Consumers Care About Buying Local
Locality is another factor that increasingly matters. Consumers want unique products, services, and experiences in their neighborhood. They also want products and experiences they aren't seeing elsewhere.

One example of a retail brand that's combining local love and technology is Nike. In 2018, the global footwear and apparel retailer opened its first Nike Live concept shop in Los Angeles, called Nike by Melrose. It's a hyperlocal and tech-infused hub that's crafted around the preferences of local Nike+ members, people who use the app for running tracking and training.

The store has L.A.-themed designs, a lounge space, and local style experts who understand the needs of the market's customers. On the tech side, convenience comes into play again—store customers can use SMS text to pre-schedule pick-ups and return items curbside.

Memorable Moments Matter
Consumers want to enjoy experiences like shopping and use them to create memories.

For consumers, spending a few hours in a store at a special event helps create an added sense of loyalty and enjoyment.

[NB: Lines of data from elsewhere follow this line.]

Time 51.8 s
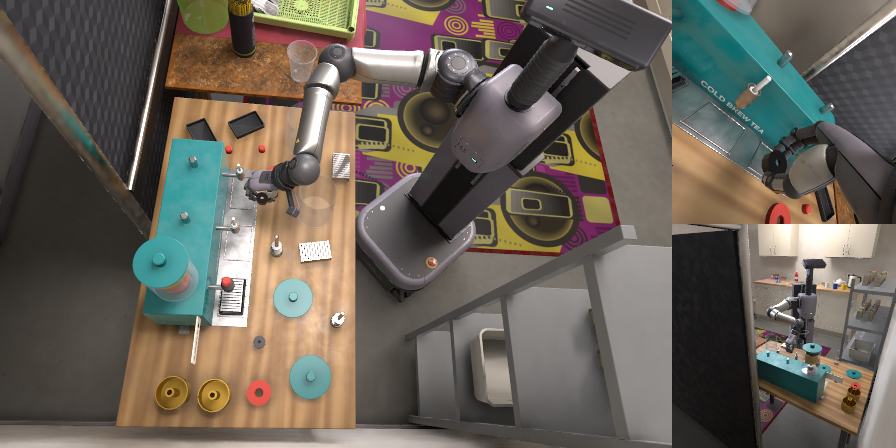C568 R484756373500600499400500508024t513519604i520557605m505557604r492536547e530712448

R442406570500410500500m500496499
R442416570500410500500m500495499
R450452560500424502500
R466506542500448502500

Plus, stores can enjoy the word-of-mouth and social media attention that can come with it.

Some retailers are creating destination stores that cater to the demand for consumer experiences. Castelán cites Lululemon's new Chicago store as an example. It boasts two floors of retail shopping for both men and women, multiple studios for group fitness classes, a meditation room, and even a restaurant.

"The goal is to make Lululemon a destination for more than just shopping, but also a way to engage with the community and create a great experience along the way," says Castelán.

While retail may continue to see growth slow in the future, how retailers respond to the shift in the ways consumers prefer to shop will matter. The brands that focus on retail experiences are likely to make strides when it comes to capturing the hearts—and wallets—of their customers.